La brevità della vita, di Lucius A. Seneca
Brano tratto dal De brevitate vitae, di Seneca. In allegato il testo integrale in latino dell’opera di Seneca, in formato txt.
La maggior parte dei mortali, o Paolino, si lagna per la cattiveria della natura, perché siamo messi al mondo per un esiguo periodo di tempo, perché questi periodi di tempo a noi concessi trascorrono così velocemente, così in fretta che, tranne pochissimi, la vita abbandoni gli altri nello stesso sorgere della vita. Né di tale calamità, comune a tutti, come credono, si lamentò solo la folla e il dissennato popolino; questo stato d’animo suscitò le lamentele anche di personaggi famosi.
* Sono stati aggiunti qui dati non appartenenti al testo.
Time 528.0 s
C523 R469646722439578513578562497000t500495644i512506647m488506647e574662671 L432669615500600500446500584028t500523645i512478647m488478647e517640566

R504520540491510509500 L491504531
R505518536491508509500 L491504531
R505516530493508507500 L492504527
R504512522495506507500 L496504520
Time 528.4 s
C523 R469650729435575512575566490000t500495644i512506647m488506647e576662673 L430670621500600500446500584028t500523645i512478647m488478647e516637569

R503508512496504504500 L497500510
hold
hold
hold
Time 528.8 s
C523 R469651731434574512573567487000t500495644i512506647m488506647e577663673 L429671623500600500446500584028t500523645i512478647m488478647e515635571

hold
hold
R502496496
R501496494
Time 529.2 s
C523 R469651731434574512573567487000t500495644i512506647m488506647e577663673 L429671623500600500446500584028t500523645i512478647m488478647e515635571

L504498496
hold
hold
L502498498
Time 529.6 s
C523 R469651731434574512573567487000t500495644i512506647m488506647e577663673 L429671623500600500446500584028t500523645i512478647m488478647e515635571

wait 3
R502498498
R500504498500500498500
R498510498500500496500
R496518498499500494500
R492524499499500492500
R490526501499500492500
Da qui deriva la famosa esclamazione del più illustre dei medici, che la vita è breve, l’arte lunga; di qui la contesa, poco decorosa per un saggio, dell’esigente Aristotele con la natura delle cose, perché essa è stata tanto benevola nei confronti degli animali, che possono vivere cinque o dieci generazioni, ed invece ha concesso un tempo tanto più breve all’uomo, nato a tante e così grandi cose. Noi non disponiamo di poco tempo, ma ne abbiamo perduto molto.
La vita è lunga abbastanza e ci è stata data con larghezza per la realizzazione delle più grandi imprese, se fosse impiegata tutta con diligenza; ma quando essa trascorre nello spreco e nell’indifferenza, quando non viene spesa per nulla di buono, spinti alla fine dall’estrema necessità, ci accorgiamo che essa è passata e non ci siamo accorti del suo trascorrere.
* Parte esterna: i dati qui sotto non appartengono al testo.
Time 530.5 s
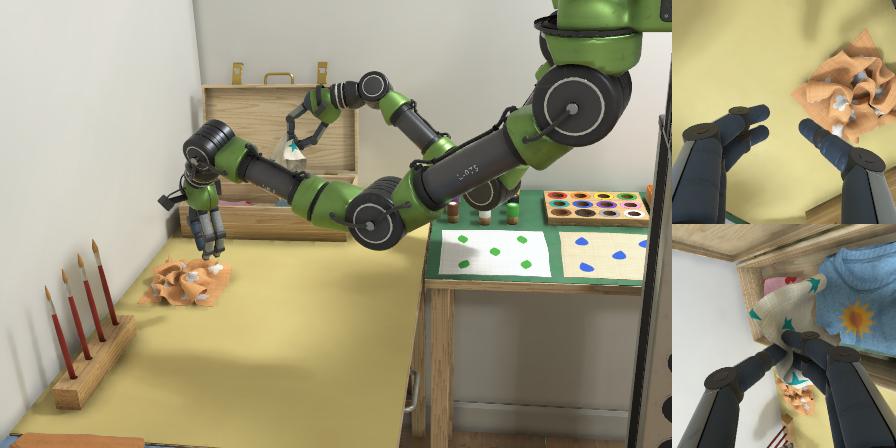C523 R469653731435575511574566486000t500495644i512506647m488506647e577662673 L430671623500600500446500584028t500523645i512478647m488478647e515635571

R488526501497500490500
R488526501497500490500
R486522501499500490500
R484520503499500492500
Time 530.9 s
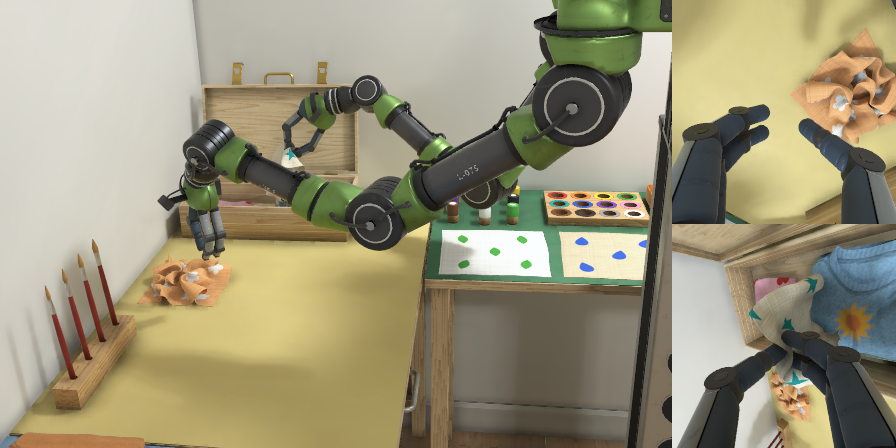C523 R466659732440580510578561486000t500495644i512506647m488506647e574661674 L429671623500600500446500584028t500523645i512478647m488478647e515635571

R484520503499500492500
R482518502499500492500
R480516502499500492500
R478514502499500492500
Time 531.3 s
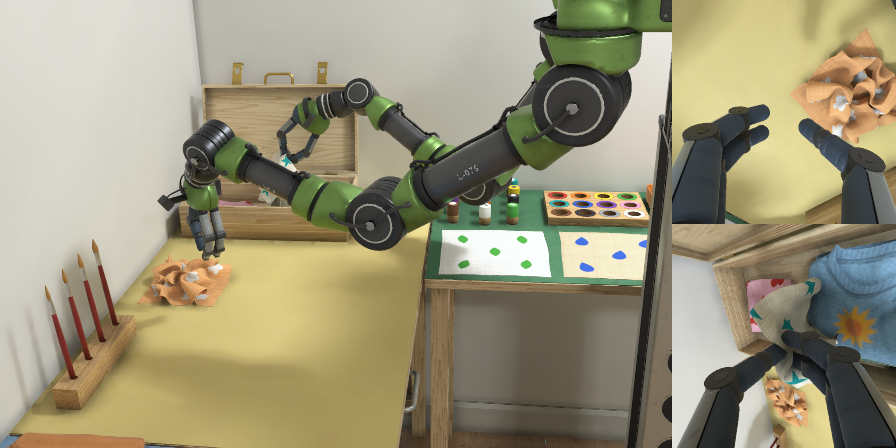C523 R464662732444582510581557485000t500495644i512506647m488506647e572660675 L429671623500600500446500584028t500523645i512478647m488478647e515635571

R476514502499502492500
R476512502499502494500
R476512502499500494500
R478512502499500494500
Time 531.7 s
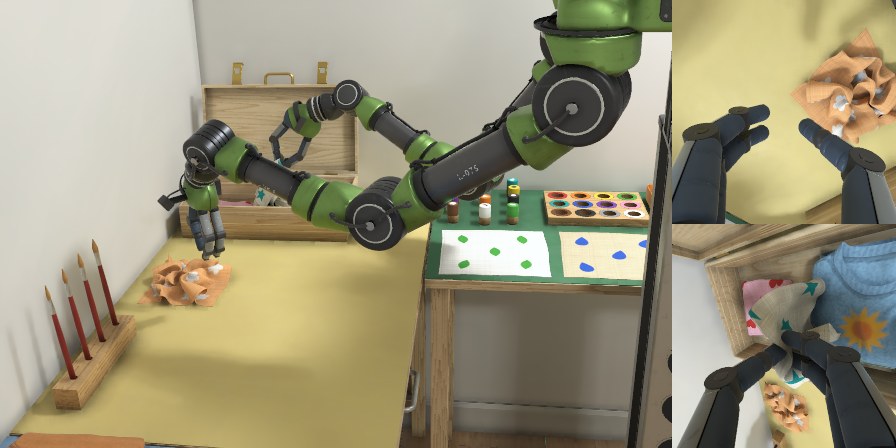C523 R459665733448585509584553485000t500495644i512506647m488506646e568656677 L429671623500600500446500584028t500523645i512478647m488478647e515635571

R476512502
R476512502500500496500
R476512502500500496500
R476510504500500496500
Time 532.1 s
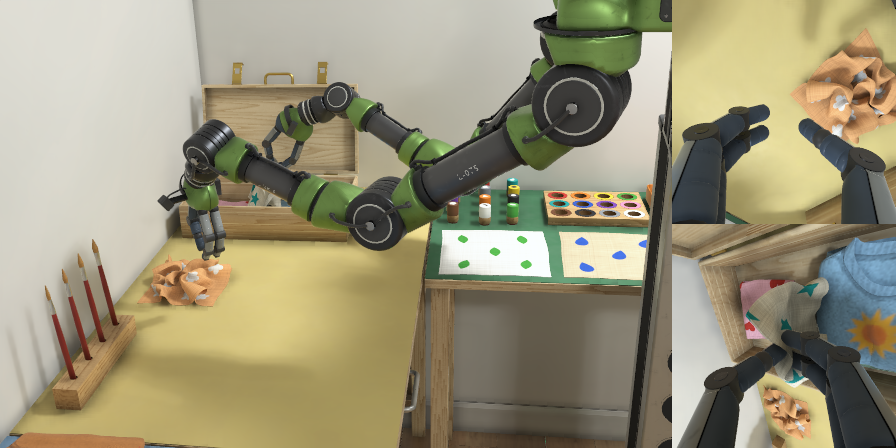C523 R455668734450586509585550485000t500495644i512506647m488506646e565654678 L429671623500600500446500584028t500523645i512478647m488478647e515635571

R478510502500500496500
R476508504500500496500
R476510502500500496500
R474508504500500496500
È così: non riceviamo una vita breve, ma l’abbiamo resa noi, e non siamo poveri di essa, ma prodighi. Come sontuose e regali ricchezze, quando siano giunte ad un cattivo padrone, vengono dissipate in un attimo, ma, benché modeste, se vengono affidate ad un buon custode, si incrementano con l’investimento, così la nostra vita molto si estende per chi sa bene gestirla.